Perlu diketahui bahwa Jaya Maritim (TJM) ini adalah perusahaan bongkar muat. Di bawah naungan Asosiasi Perusahaan Bongkar Muat Indonesia (APBMI).

Ditambahkan kuasanya hukum Fuadi, Dominikus bahwa pemalsuan tandatangan ini bukan hanya di kasus 10 dump truck di ACC, tetapi juga dengan BCA.

“Ini tampaknya sudah terpola dan terstruktur. Artinya bukan di kasus ACC saja, tetapi di tempat lain (BCA lising) juga potensi tandatangan beliau (Fuadi), yang tadi diceritakan,” tandasnya.

Pelaporan perkara tersebut bermula dilaporkan oleh Fuadi di Polres Jakarta Selatan dan kemudian dilimpahkan ke Polres Jakarta Utara pada tahun 2020 lalu, dan laporan itu terkait dugaan pemalsuan data dan tanda tangan serta penyalahgunaan wewenang.

Dalam proses persidangan yang sudah berjalan selama tiga kali di PN Jakarta Utara dan sidang sudah menghadirkan beberapa saksi.

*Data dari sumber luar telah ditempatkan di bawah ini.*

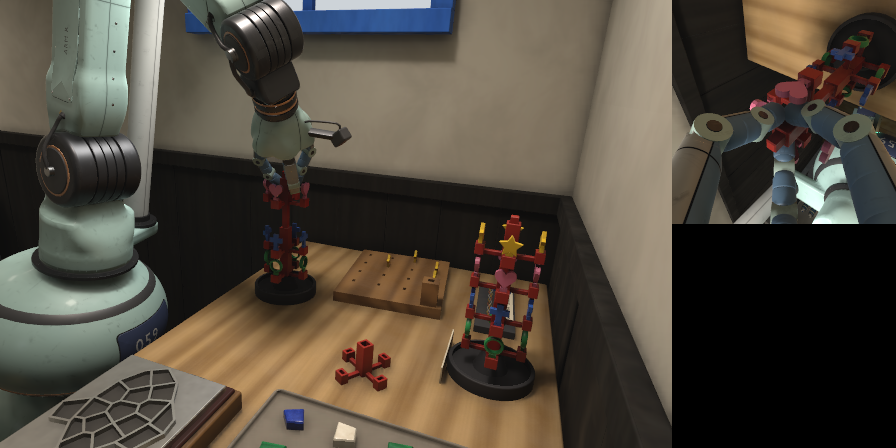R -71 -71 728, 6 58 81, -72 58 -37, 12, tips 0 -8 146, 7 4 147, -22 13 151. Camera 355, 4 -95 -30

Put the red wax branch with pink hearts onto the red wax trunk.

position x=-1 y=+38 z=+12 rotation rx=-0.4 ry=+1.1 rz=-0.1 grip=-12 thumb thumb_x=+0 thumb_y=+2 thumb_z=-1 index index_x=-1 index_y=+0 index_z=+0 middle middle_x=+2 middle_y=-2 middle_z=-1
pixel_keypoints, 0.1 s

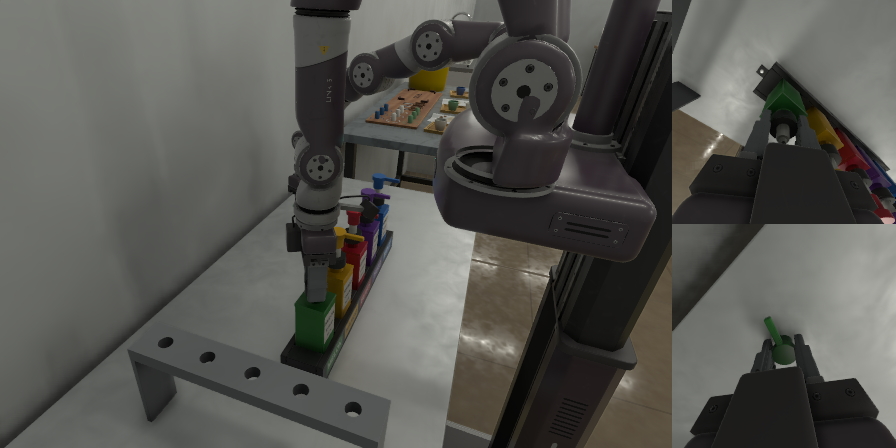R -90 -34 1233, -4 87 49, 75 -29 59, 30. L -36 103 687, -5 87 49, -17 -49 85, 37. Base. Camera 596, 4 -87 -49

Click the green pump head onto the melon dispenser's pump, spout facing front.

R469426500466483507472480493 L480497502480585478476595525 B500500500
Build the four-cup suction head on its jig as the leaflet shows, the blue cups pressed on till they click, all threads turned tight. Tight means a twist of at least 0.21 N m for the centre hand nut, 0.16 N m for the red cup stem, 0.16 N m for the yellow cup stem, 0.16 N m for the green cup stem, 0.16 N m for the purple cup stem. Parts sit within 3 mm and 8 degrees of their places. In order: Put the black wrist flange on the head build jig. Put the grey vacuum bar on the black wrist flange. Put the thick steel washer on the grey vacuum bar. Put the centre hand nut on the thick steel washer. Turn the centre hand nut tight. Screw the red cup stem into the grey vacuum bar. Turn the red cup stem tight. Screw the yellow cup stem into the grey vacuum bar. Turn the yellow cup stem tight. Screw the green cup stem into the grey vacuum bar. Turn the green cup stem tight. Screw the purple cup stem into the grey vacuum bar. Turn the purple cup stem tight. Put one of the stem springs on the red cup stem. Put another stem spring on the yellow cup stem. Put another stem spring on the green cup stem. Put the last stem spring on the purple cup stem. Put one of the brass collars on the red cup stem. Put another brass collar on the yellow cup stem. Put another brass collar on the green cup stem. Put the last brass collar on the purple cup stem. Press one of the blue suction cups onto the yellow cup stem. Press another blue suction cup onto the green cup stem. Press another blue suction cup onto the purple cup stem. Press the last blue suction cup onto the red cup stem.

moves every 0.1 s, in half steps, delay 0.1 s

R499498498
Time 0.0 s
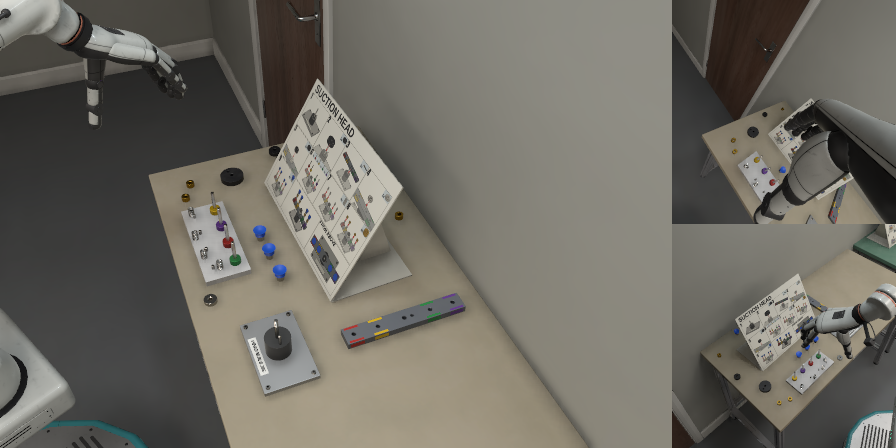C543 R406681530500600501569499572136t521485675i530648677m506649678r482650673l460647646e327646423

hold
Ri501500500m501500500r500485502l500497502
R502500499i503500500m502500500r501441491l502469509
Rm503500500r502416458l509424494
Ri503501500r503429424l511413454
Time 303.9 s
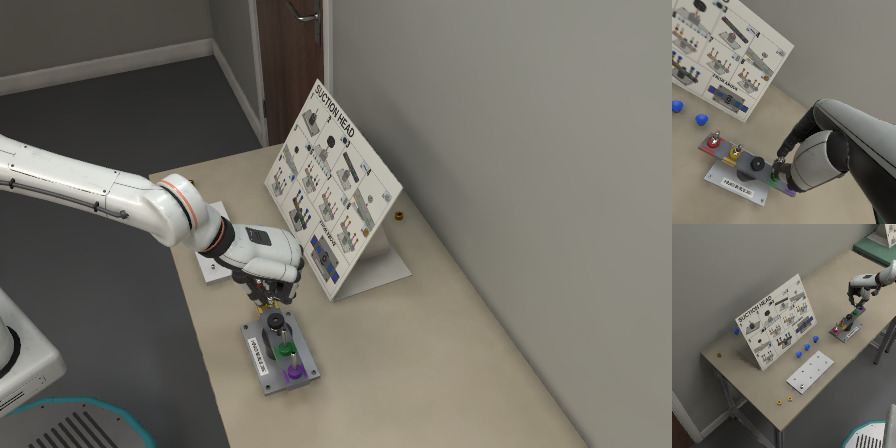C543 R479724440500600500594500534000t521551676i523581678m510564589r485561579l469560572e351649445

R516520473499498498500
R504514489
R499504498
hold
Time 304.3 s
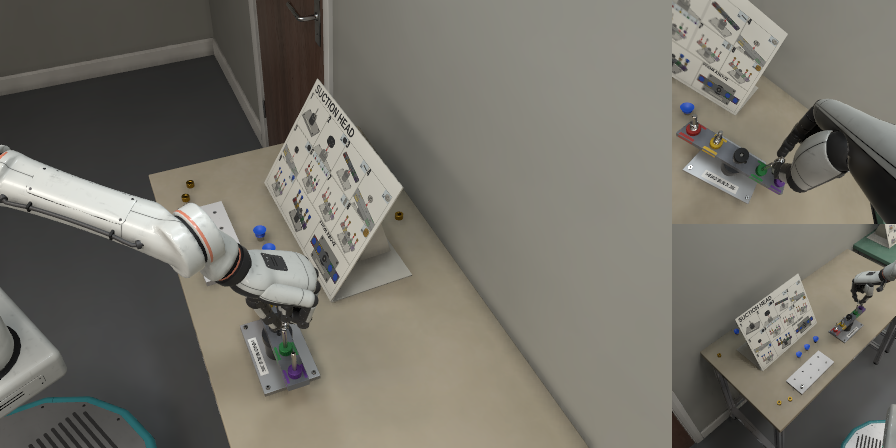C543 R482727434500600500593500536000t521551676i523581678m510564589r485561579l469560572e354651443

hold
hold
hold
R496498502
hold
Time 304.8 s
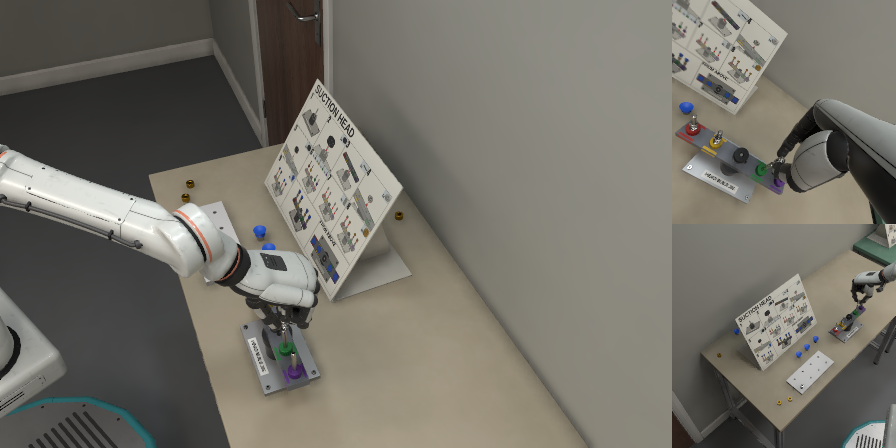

Dalam sidang yang dilaksanakan tiga kali terakhir menghadirkan saksi Dewi Utami selaku Direktur PT. Kesara Mahadana Akshaya (KMA)  pada persidangan 10 februari 2021. Kemudian tanggal 17 februari dan 24 februari 2021 yang menghadirkan saksi dari pihak PT. Astra Sedaya Finance.

Untuk diketahui juga kedua saudara kandung yang beseteru hingga ke meja hijau ini sampai saat ini masing-masing menjalankan usahanya di bidang logistik.